For the first chapter, I thought this would be the kind of book dog-lovers would love, and everyone else would shrug at and move on. The first chapters were mostly about shitting in public, and Tulip's facial show more expressions. This, I found delightful. I have a mutt, at least part German Shepherd, and she makes those facial expressions, and I love her deeply.

Then, enter the vagina, and that's it for the rest of the book.

There are all kinds of reasons one might want to write about one's dog's vagina, the most obvious one being that you're not getting any yourself. And sure enough, as reliably as Freud is photographed chomping on a cigar, wikipedia tells me that Ackerley was gay, and never found a husband. On the other hand, he was openly gay, so this can't just be the return of the repressed.

I actually think Ackerley wrote the book this way because he's a horrible person, and perhaps knew that.

Consider the chapter on shitting in the streets: at no point does he seem to consider the possibility that he could, say, pick up the shit in a paper bag or shovel, and deposit it somewhere more suitable than a shop-owner's doorway.
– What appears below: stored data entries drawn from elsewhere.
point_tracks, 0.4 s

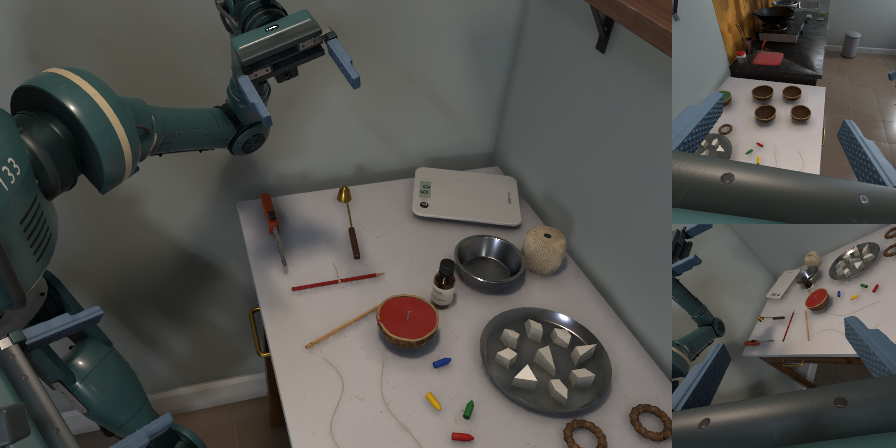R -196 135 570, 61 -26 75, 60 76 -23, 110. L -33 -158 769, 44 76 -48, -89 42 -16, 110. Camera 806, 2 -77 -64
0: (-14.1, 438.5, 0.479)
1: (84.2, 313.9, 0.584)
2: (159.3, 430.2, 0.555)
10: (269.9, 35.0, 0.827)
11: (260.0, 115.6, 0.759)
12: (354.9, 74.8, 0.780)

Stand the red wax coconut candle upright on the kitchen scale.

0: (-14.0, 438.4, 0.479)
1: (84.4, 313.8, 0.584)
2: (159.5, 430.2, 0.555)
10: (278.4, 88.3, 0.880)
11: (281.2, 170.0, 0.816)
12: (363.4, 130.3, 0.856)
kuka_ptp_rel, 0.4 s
Why not? Isn't this the obvious thing to do?

Tulip is horrible to other people. Could he perhaps restrain the dog? Train her? Of course not.

Could he spay her? Certainly not, though there's no reason given for this astonishing decision (though perhaps social norms have changed, and nobody desexed their dogs in the post-war).
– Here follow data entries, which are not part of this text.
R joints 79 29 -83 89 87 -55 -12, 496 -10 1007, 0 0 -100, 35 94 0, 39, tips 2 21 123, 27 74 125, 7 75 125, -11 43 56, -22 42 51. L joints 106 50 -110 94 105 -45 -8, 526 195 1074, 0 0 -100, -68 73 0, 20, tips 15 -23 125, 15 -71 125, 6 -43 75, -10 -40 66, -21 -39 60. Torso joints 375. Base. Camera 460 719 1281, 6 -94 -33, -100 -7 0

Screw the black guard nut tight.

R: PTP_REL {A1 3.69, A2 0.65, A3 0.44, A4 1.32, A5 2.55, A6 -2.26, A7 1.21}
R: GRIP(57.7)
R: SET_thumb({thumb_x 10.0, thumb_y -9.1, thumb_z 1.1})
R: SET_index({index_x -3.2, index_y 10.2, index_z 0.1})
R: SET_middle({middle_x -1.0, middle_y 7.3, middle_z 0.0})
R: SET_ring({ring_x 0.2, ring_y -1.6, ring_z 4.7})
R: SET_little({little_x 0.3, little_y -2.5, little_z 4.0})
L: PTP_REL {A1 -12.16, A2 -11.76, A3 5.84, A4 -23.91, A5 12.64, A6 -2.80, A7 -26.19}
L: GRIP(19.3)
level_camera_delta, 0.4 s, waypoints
Moving on, Ackerley's attitude towards (his words) "the working classes" is... well, it's even more disgusting than his insistence that his dog get fucked by a German Shepherd. Which is already disgusting. He does describe the tremendous inherited diseases and so on that pure breed dogs suffer from, and yet, he's determined to create more pure-bred dogs. But fear not. He plans to kill the puppies.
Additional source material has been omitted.